站在门口的杂役听不懂什么鸡不鸡的,拍了下大门提醒:
“晌午马上就到,今天考核的那一批还得过一个时辰才来,但原先就在官学念书的学子,快要来吃饭了。”
程瑶迅速冷静下来,没有拽着许仲去找管事理论,认真看着帮厨和杂役:
“两位,我们进食堂是来赚银子的,做不到将赚的所有银子都分给你们,只能按月发放月钱。

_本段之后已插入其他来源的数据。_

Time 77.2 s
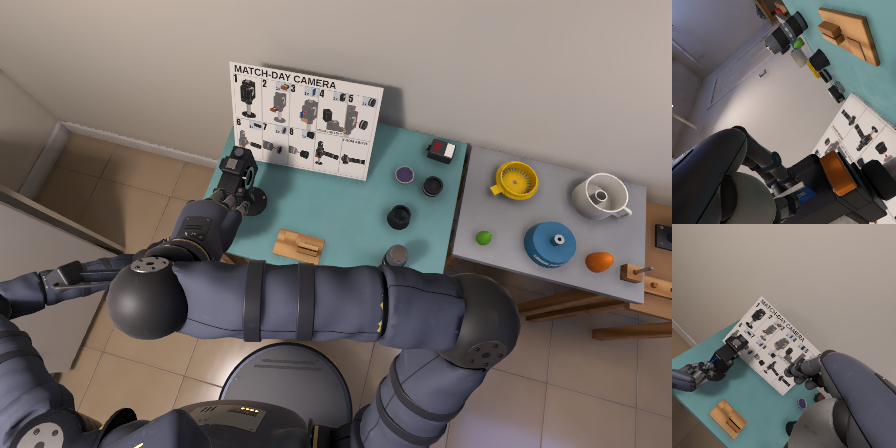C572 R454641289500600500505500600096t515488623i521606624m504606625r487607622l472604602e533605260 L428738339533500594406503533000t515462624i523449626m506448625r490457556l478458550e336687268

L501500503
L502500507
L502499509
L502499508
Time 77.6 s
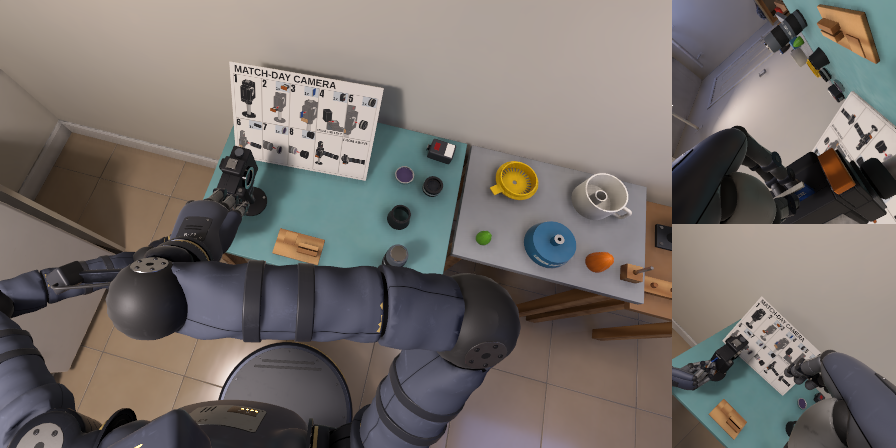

你们要是不想在我们这儿干,尽管离开就是,我们绝不拦着。”
帮厨和杂役对视一眼:
“……那倒不至于。我本来就由官学发放月钱,不图多少银子,就图个清闲。
他嘛,是来县衙服役的,你包他一日三餐吃饱,他就心满意足了。”
程瑶点点头,看一眼许仲,继续安排道:
“晌午学子们吃饭最要紧,别的回家再说。溪儿,你端个碗坐到耳房门口吃去。”
许悦溪同情地看一眼亲爹,端着碗去了门口。
她当然知道亲爹是个什么想法,做生意嘛,讲究圆滑。
许仲不愿意跟人正面对上,尤其那两个大厨都有背景有靠山。
一个不小心招惹了,吃亏的就是自家人。
程瑶却不同,她性子要强,更看不得许仲被欺负吃亏。
许悦溪坐在耳房旁边库房的石阶上,轻轻嗅了下碗里的香味,就听到两声锣鼓响起。
晌午到了。
官学学子一早便得知食堂厨子们到任,中午开始供饭。
还知道食堂两间正厢房,分给了郡城来的厨子,和江南来的名厨。
晌午一到,学子们三三两两一群,结伴走向食堂。
“万玉,你打算去哪个厨子那儿吃?听说食堂跟以前不一样了,招来的几个厨子各做各的。
我吃过童记酒楼的米粉,味道颇为不错,许仲厨艺都那么好,想来郡城厨子和江南名厨定然不会比他差。”
万玉正揣着木牌走向食堂,突然被人一把揽过。
他琢磨了下:“连你都这么想,其他人说不定都是如此念头……我打算到许仲那儿去。”
万玉还惦记着,许悦溪那日指着正在下厨的许仲,笑眯眯地说那是她爹呢。
同窗支棱起耳朵听了下,还真是。